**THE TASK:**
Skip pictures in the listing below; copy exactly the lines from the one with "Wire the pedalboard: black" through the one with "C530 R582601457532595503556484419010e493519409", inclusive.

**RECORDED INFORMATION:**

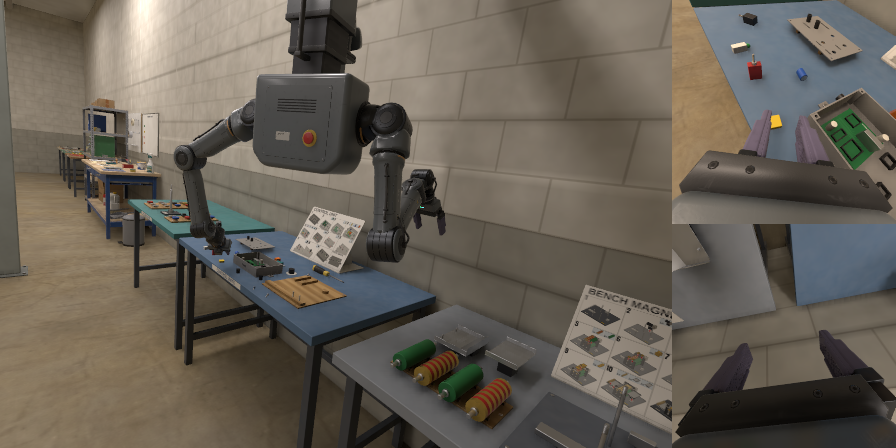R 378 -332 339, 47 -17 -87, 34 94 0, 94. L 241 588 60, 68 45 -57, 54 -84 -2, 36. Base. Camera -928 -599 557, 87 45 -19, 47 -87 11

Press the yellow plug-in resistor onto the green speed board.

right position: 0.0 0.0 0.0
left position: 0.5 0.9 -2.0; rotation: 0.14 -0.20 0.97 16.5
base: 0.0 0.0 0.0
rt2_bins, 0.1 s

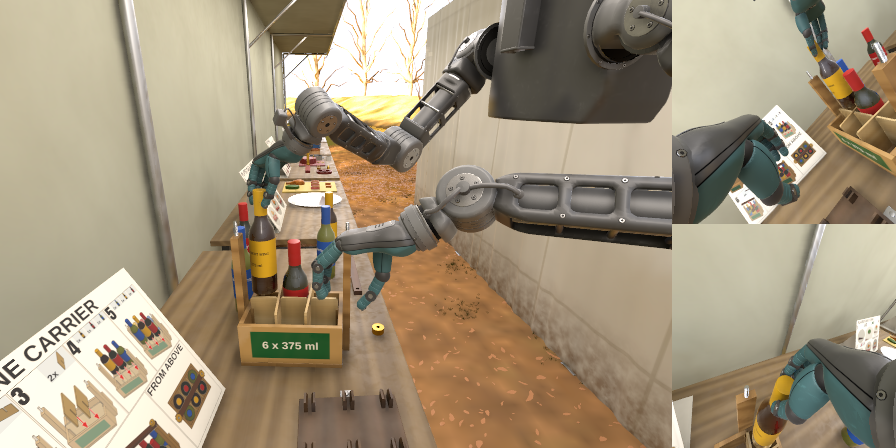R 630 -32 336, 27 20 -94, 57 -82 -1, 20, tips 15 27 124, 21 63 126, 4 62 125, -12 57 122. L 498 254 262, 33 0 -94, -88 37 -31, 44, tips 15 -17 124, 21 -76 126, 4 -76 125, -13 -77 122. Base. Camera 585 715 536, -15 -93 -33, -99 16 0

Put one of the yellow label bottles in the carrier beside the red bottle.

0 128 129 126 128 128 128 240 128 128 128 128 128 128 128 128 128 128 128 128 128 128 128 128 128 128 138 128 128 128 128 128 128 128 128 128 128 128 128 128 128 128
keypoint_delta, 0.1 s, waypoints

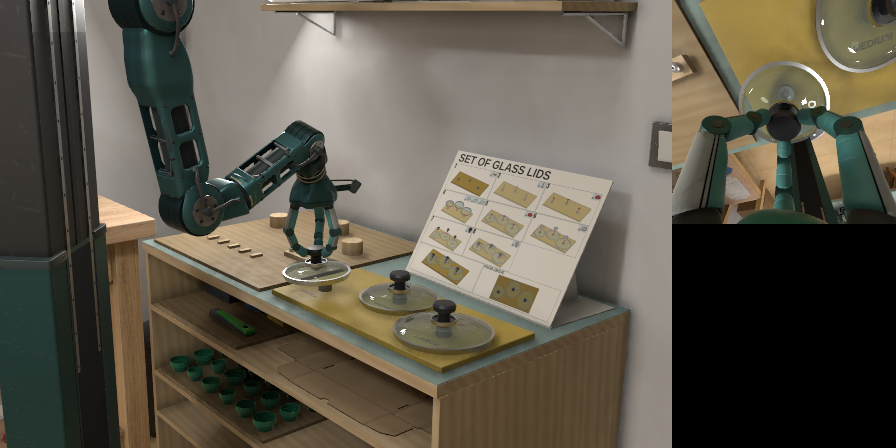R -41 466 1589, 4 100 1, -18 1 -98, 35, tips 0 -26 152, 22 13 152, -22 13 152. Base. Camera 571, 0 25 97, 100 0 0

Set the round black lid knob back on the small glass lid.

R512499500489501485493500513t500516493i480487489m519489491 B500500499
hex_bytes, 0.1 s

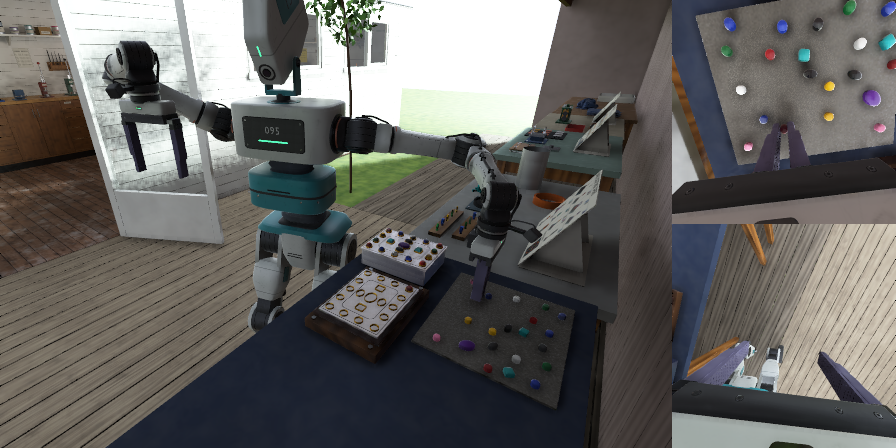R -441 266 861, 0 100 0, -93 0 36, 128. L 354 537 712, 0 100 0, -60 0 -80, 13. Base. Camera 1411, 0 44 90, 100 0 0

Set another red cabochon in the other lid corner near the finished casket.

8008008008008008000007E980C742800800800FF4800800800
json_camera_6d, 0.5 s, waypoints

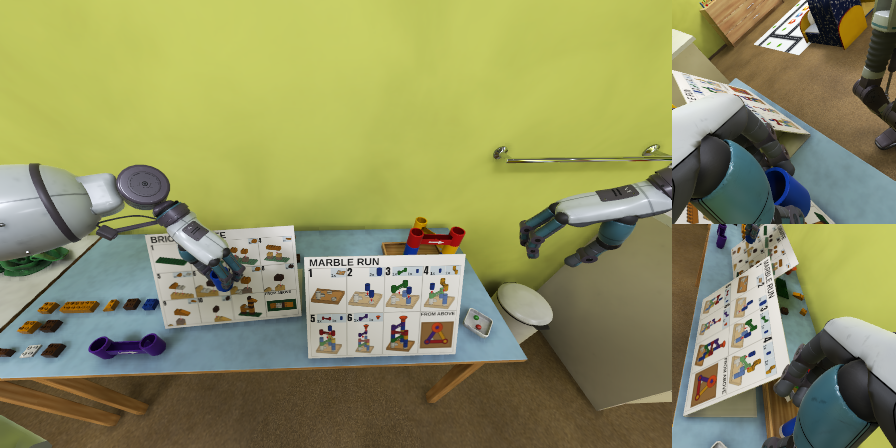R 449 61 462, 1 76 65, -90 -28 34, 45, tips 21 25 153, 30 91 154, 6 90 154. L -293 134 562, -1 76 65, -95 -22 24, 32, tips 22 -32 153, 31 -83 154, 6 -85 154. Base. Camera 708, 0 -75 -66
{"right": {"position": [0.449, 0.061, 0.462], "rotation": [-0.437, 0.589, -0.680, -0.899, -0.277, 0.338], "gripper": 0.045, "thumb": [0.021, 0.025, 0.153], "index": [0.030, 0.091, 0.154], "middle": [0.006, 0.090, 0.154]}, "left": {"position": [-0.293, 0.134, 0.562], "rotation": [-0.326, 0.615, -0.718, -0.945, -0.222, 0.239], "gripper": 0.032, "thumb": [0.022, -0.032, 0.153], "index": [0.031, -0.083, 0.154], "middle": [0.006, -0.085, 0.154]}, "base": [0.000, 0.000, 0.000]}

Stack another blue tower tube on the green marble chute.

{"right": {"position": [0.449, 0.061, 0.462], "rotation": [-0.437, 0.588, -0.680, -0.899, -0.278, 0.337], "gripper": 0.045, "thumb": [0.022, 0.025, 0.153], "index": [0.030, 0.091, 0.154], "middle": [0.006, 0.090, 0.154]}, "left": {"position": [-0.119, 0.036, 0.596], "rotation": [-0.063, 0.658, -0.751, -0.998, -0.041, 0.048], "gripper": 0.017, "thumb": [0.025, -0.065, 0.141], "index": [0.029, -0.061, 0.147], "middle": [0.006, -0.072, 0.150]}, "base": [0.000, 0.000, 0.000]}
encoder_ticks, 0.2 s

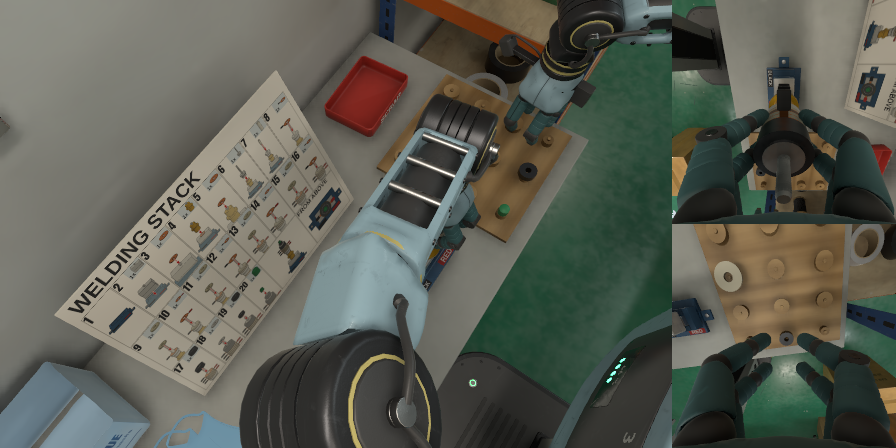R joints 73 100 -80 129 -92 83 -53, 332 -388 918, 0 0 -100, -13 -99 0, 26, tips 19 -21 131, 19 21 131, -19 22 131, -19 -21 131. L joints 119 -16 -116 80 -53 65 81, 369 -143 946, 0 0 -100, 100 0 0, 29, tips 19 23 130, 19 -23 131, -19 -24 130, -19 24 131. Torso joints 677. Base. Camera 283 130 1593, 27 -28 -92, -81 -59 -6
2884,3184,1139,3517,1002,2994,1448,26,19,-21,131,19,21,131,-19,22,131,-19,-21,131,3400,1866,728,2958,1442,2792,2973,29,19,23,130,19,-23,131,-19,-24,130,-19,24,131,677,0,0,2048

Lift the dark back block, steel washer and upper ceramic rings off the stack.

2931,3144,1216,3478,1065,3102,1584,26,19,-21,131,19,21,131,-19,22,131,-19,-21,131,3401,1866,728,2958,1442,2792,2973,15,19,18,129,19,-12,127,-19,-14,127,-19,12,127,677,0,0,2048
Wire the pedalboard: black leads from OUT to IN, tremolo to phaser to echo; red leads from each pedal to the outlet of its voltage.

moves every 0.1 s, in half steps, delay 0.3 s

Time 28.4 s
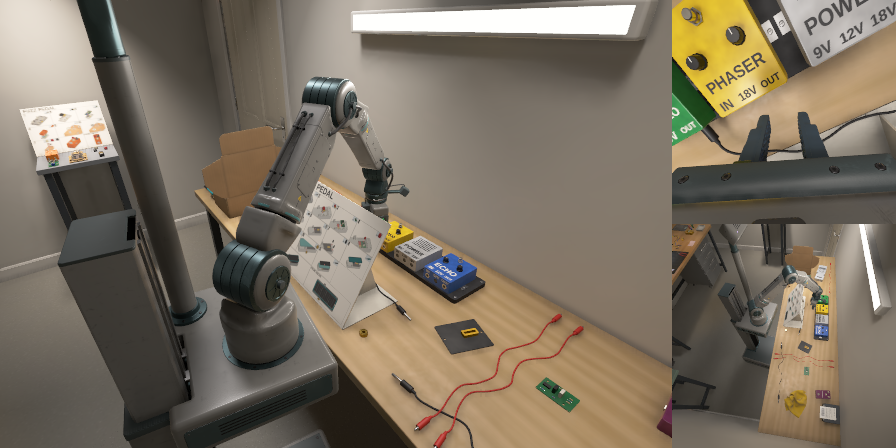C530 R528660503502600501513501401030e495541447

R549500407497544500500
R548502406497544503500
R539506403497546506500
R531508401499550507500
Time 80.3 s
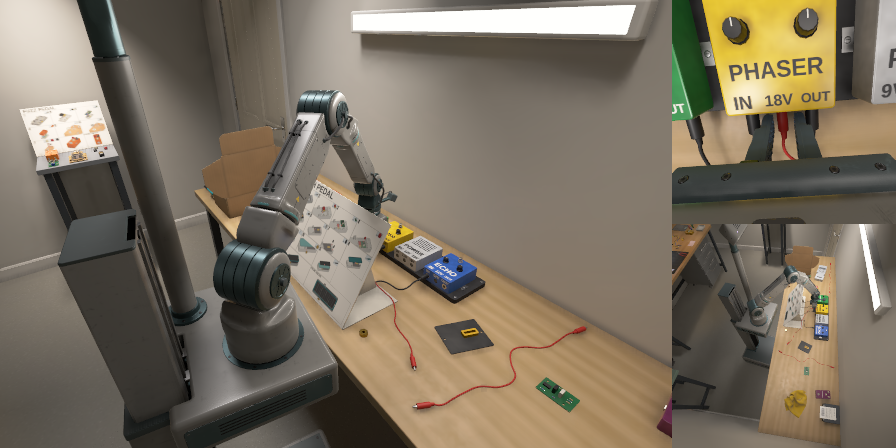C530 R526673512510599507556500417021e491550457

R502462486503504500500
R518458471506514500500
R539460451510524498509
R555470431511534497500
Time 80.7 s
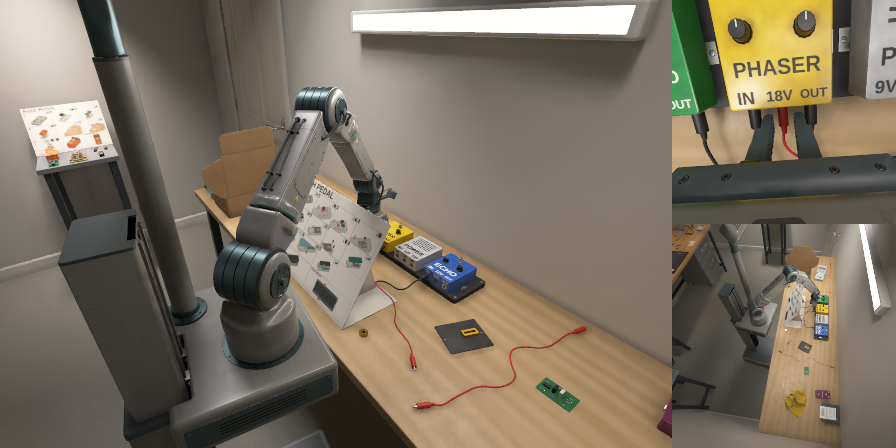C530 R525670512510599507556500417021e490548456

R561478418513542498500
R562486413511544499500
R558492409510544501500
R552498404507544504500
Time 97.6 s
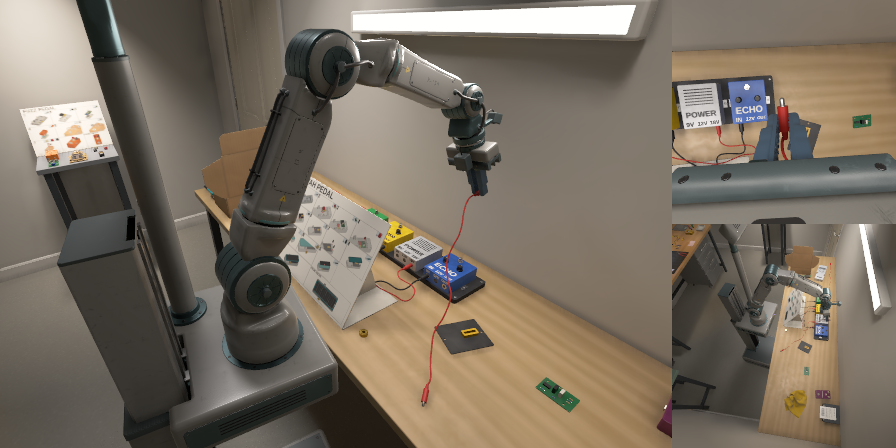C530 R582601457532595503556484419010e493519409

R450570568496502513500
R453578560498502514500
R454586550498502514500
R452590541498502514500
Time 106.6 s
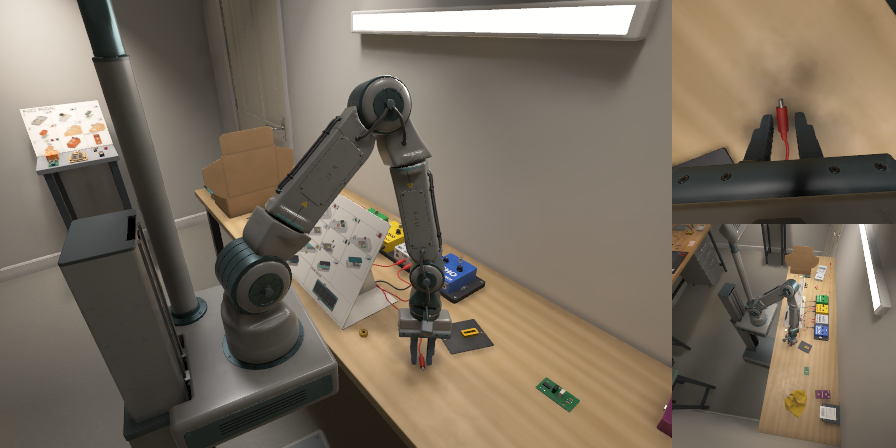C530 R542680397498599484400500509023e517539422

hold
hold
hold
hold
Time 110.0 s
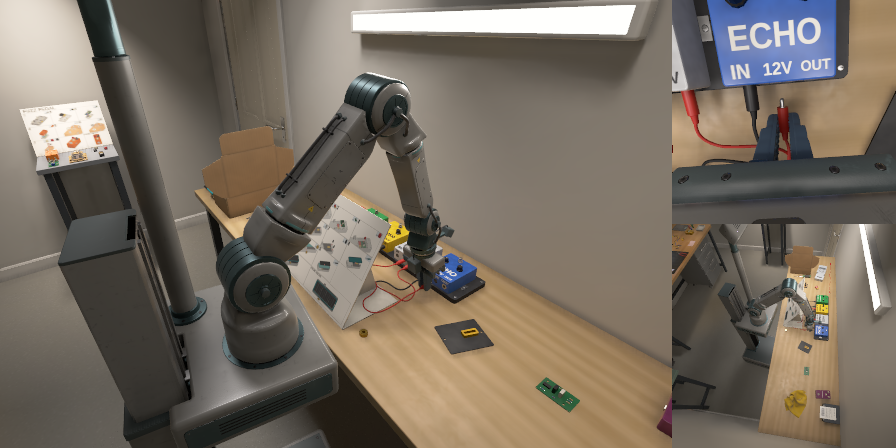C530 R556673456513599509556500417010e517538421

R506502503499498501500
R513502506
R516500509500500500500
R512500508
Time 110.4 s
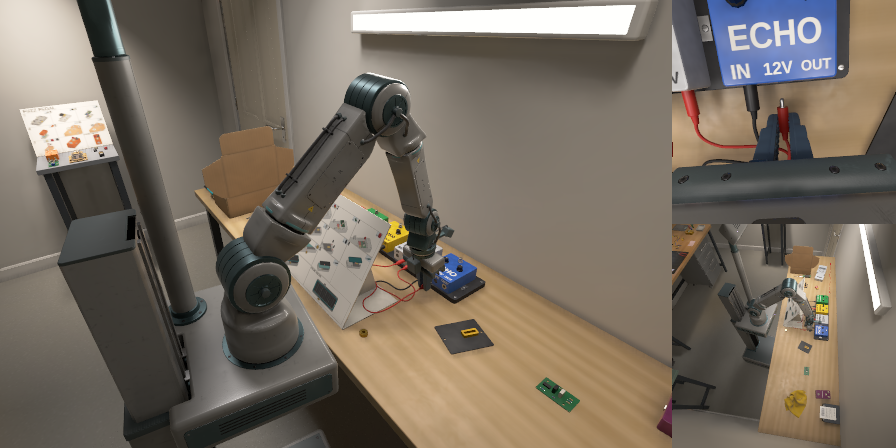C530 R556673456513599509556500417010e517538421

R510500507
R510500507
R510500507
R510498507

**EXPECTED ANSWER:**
Wire the pedalboard: black leads from OUT to IN, tremolo to phaser to echo; red leads from each pedal to the outlet of its voltage.

moves every 0.1 s, in half steps, delay 0.3 s

Time 28.4 s
C530 R528660503502600501513501401030e495541447

R549500407497544500500
R548502406497544503500
R539506403497546506500
R531508401499550507500
Time 80.3 s
C530 R526673512510599507556500417021e491550457

R502462486503504500500
R518458471506514500500
R539460451510524498509
R555470431511534497500
Time 80.7 s
C530 R525670512510599507556500417021e490548456

R561478418513542498500
R562486413511544499500
R558492409510544501500
R552498404507544504500
Time 97.6 s
C530 R582601457532595503556484419010e493519409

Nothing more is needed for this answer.